3. If you can't be a family the gangs can, and will, do it for you. This is a theme that I think this film dabbles in but just isn't ready to take all the way; if you are in the mood for a film that is willing to take this gritty and brutal reality to it's logical conclusion the 2009 film Sin Nombre which follows a group of Honduran immigrants and gang members is worth the watch (as a warning though, this is one of the darkest and most depressing films I have ever seen and manages to suck the last, lingering little bits of hope from the room). For many people who find family is either unwilling or unavailable to provide for very real material or emotional needs, the gang often times the only ones ready and willing to step into this void.

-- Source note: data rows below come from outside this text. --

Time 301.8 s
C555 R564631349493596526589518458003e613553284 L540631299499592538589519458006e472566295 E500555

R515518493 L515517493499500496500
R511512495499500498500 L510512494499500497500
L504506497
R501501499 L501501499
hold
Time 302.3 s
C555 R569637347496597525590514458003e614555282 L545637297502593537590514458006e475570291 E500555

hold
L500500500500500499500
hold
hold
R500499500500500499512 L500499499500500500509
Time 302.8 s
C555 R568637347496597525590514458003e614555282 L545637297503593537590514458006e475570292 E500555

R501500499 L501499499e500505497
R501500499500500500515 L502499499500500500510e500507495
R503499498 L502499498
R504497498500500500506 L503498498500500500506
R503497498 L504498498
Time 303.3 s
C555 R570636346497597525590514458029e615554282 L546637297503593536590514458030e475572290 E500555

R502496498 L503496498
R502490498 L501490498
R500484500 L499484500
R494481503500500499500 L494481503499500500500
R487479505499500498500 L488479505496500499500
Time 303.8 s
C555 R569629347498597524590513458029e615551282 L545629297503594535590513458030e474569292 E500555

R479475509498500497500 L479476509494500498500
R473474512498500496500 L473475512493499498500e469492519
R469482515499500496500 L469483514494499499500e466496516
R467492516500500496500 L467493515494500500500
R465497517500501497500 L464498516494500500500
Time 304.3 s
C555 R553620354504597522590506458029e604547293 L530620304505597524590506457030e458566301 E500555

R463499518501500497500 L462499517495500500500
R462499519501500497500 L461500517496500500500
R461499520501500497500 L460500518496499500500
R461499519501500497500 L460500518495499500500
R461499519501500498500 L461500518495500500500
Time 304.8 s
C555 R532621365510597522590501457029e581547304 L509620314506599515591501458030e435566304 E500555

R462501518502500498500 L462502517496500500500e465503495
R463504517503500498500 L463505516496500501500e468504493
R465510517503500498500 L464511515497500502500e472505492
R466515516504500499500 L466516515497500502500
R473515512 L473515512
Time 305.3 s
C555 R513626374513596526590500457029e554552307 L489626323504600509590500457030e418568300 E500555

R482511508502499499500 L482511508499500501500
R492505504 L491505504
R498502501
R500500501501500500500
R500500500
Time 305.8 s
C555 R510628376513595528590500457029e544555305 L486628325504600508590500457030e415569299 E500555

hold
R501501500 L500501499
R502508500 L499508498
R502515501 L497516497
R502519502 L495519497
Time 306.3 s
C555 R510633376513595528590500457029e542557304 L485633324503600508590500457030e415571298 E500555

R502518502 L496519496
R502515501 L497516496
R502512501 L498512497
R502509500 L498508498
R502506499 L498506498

Novelist, poet and former LA gang member, Luis J. Rodriguez fleshes out some of these ideas out in his memoir Always Running and, I think, even more powerfully in a kind of autobiographical, historical/political-economic study of gangs called Hearts and Hands: Creating Community in Violent Times. Rodriguez's is not a full-scale indictment of these gangs, but an understanding of when we fail to meet the needs of who Jesus called “the least of these” some of them will meet their own needs in ways that turn to coercion and violence (Nichola Torbett recently posted a piece here on Jesus Radicals that I think nuances this further for those of us who are trying to follow Jesus in a way of non-violence and take a realistic account of our own privilege that allows us to reap the benefits of state-based violence). Why should we expect something different from those who receive the business end of systematic oppressions when we live in world that teaches this in a million different object lessons everyday and by and large the church stands aside and offers precious little in the way of alternatives?
This film does a great job of welcoming it's audience into the situations the characters are caught up in. The pace of the film is slow enough that the audience has a chance to ask what a better choice might have been at nearly every turn and in the end we get the feeling that Carlos is maybe back where he started off, maybe a little worse off.